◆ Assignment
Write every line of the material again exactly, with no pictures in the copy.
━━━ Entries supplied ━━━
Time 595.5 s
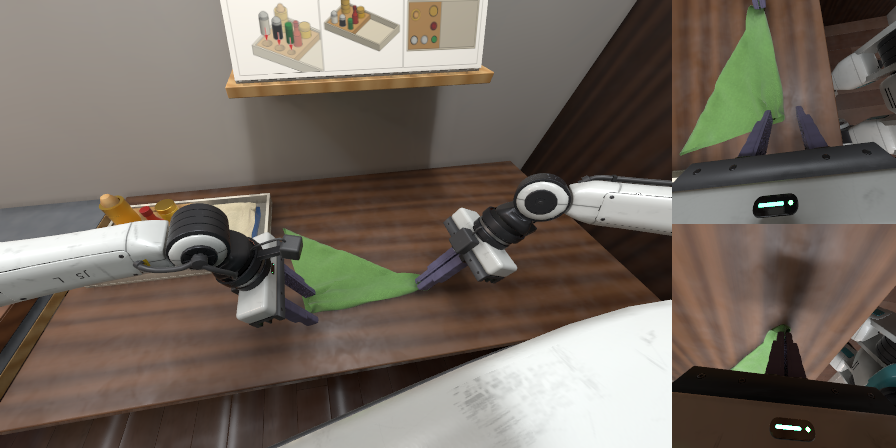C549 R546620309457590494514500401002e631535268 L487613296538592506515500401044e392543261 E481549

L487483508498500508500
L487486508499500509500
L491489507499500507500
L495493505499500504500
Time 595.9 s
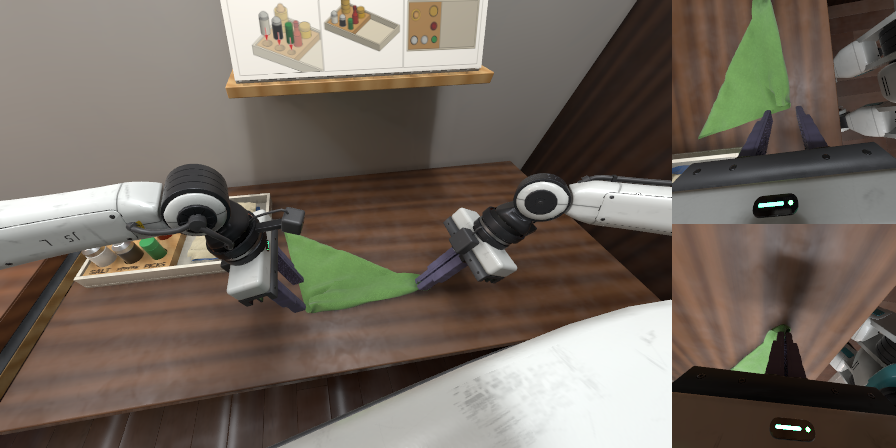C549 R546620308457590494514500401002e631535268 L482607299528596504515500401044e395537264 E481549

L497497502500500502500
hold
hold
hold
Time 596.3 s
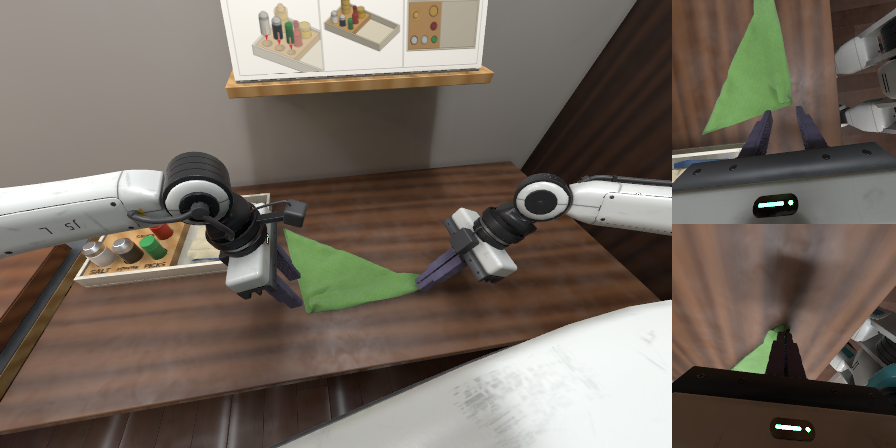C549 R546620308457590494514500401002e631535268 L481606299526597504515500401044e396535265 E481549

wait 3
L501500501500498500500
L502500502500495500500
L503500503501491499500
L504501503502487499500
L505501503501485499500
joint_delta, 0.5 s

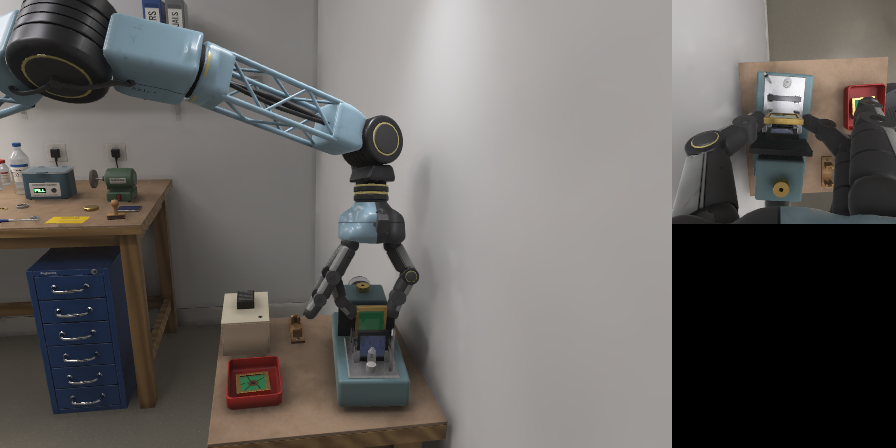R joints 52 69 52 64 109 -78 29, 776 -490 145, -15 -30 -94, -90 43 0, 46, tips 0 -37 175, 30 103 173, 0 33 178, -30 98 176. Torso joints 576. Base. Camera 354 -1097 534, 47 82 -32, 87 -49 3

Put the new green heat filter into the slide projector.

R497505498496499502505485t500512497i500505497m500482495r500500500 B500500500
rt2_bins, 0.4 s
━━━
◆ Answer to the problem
Time 595.5 s
C549 R546620309457590494514500401002e631535268 L487613296538592506515500401044e392543261 E481549

L487483508498500508500
L487486508499500509500
L491489507499500507500
L495493505499500504500
Time 595.9 s
C549 R546620308457590494514500401002e631535268 L482607299528596504515500401044e395537264 E481549

L497497502500500502500
hold
hold
hold
Time 596.3 s
C549 R546620308457590494514500401002e631535268 L481606299526597504515500401044e396535265 E481549

wait 3
L501500501500498500500
L502500502500495500500
L503500503501491499500
L504501503502487499500
L505501503501485499500
joint_delta, 0.5 s

R joints 52 69 52 64 109 -78 29, 776 -490 145, -15 -30 -94, -90 43 0, 46, tips 0 -37 175, 30 103 173, 0 33 178, -30 98 176. Torso joints 576. Base. Camera 354 -1097 534, 47 82 -32, 87 -49 3

Put the new green heat filter into the slide projector.

R497505498496499502505485t500512497i500505497m500482495r500500500 B500500500
rt2_bins, 0.4 s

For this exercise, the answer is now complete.